A new deep-learning model that can predict how human genes and medicines will interact has identified at least 10 compounds that may hold promise as treatments for COVID-19.
All but two of the drugs are still considered investigational and are being tested for effectiveness against hepatitis C, fungal disease, cancer and heart disease. The list also includes the approved drugs cyclosporine, an immunosuppressant that prevents transplant organ rejection, and anidulafungin, an antifungal agent.
The discovery was made by computer scientists, meaning much more work needs to be done before any of these medications would be confirmed as safe and effective treatments for people infected with SARS-CoV-2. But by using artificial intelligence to arrive at these options, the scientists have saved pharmaceutical and clinical researchers the time and money it would take to search for potential COVID-19 drugs on a piecemeal basis.
“When no one has any information on a new disease, this model shows how artificial intelligence can help solve the problem of how to consider a potential treatment,” said senior author Ping Zhang, assistant professor of computer science and engineering and biomedical informatics at The Ohio State University.
The researchers noted in the paper that a few of the repurposing candidates the model generated have already been studied for their potential use in COVID-19 patients.
“Great minds think alike – some lead compounds identified by machine intelligence coincide with later discoveries by human intelligence,” Zhang said.
The research is published today (Feb. 1) in Nature Machine Intelligence.
Zhang and colleagues had completed the model’s design in May 2020, just as the first papers detailing how COVID-19 patients’ genes responded to the virus were published. The new information provided an important test for the computer model, which the researchers call “DeepCE” – pronounced “Deep Sea.”
To make predictions about how genes and medicines will interact and yield drug repurposing candidates, DeepCE relies on two primary sources of publicly available data: L1000, a National Institutes of Health-funded repository of human cell-line data showing how gene expression changes in response to drugs, and DrugBank, which contains information on the chemical structures and other details on about 11,000 approved and investigational drugs.

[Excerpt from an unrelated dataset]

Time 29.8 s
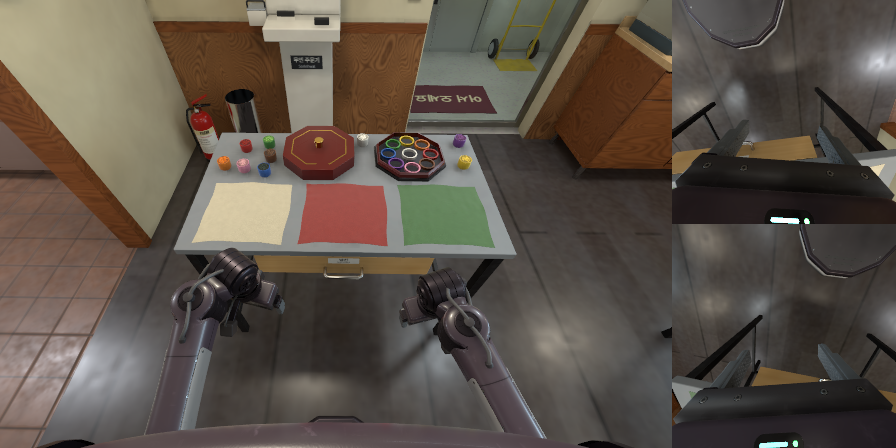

L1000 displays side-by-side cell-line comparisons of standard gene expression activity with gene expression changes produced by interactions with specific drugs. The cell lines represent diseases, such as melanoma, and organs, like kidneys and lungs. It is an ongoing project, with data being added as experiments in animals or humans supplement the gene expression profiles produced in cell-line experiments.
The Ohio State researchers trained the DeepCE model by running all of the L1000 data through an algorithm against specific chemical compounds and their dosages. To fill in data gaps, the model converts chemical compound descriptions into figures, allowing for automatic consideration of their separate components’ effects on genes. And for genes not represented in L1000, the team used a deep learning approach called an “attention mechanism” to increase the model’s “learned” sample of gene-chemical compound interactions, which improves the framework’s performance.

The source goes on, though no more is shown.